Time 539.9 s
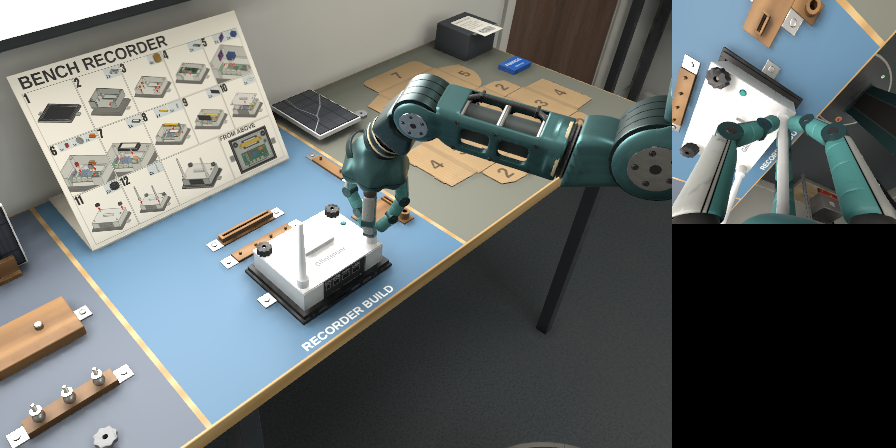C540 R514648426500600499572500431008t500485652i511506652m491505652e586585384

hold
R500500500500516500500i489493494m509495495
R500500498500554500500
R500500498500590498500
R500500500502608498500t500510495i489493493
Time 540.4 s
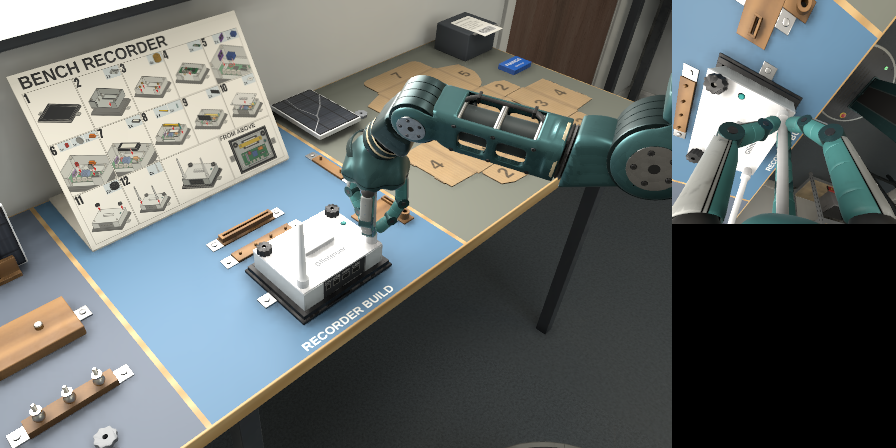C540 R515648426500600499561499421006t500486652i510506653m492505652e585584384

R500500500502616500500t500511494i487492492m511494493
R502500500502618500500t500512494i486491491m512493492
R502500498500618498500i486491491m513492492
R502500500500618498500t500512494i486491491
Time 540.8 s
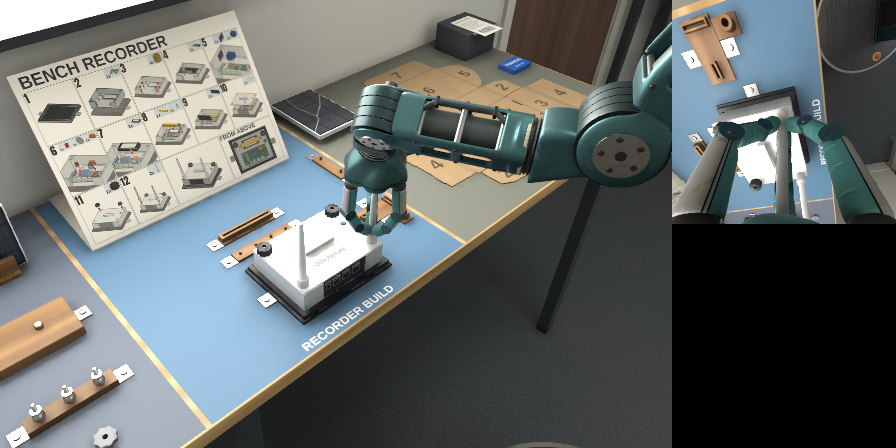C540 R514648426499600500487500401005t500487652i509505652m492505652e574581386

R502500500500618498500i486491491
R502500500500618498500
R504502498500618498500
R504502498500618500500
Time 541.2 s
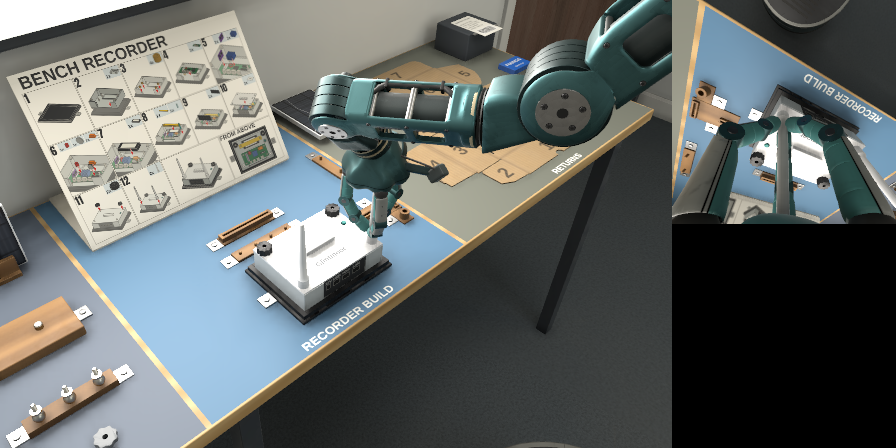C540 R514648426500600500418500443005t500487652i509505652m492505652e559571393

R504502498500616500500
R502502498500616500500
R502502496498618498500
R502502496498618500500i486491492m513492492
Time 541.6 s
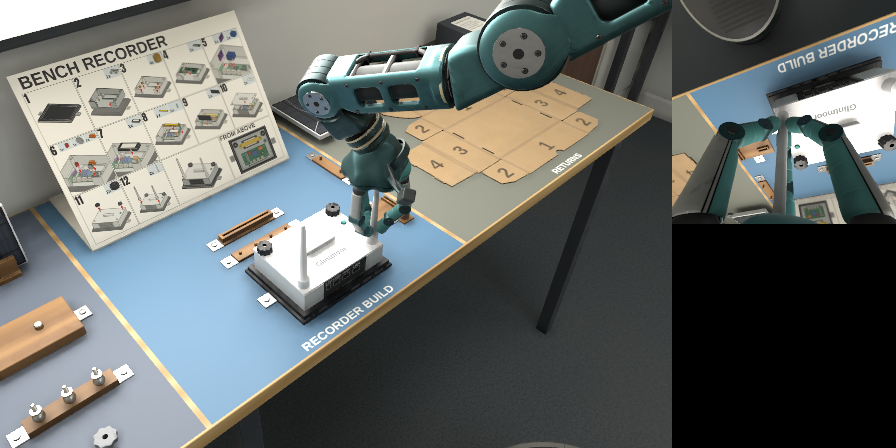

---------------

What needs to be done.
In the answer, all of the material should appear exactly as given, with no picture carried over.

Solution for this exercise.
Time 539.9 s
C540 R514648426500600499572500431008t500485652i511506652m491505652e586585384

hold
R500500500500516500500i489493494m509495495
R500500498500554500500
R500500498500590498500
R500500500502608498500t500510495i489493493
Time 540.4 s
C540 R515648426500600499561499421006t500486652i510506653m492505652e585584384

R500500500502616500500t500511494i487492492m511494493
R502500500502618500500t500512494i486491491m512493492
R502500498500618498500i486491491m513492492
R502500500500618498500t500512494i486491491
Time 540.8 s
C540 R514648426499600500487500401005t500487652i509505652m492505652e574581386

R502500500500618498500i486491491
R502500500500618498500
R504502498500618498500
R504502498500618500500
Time 541.2 s
C540 R514648426500600500418500443005t500487652i509505652m492505652e559571393

R504502498500616500500
R502502498500616500500
R502502496498618498500
R502502496498618500500i486491492m513492492
Time 541.6 s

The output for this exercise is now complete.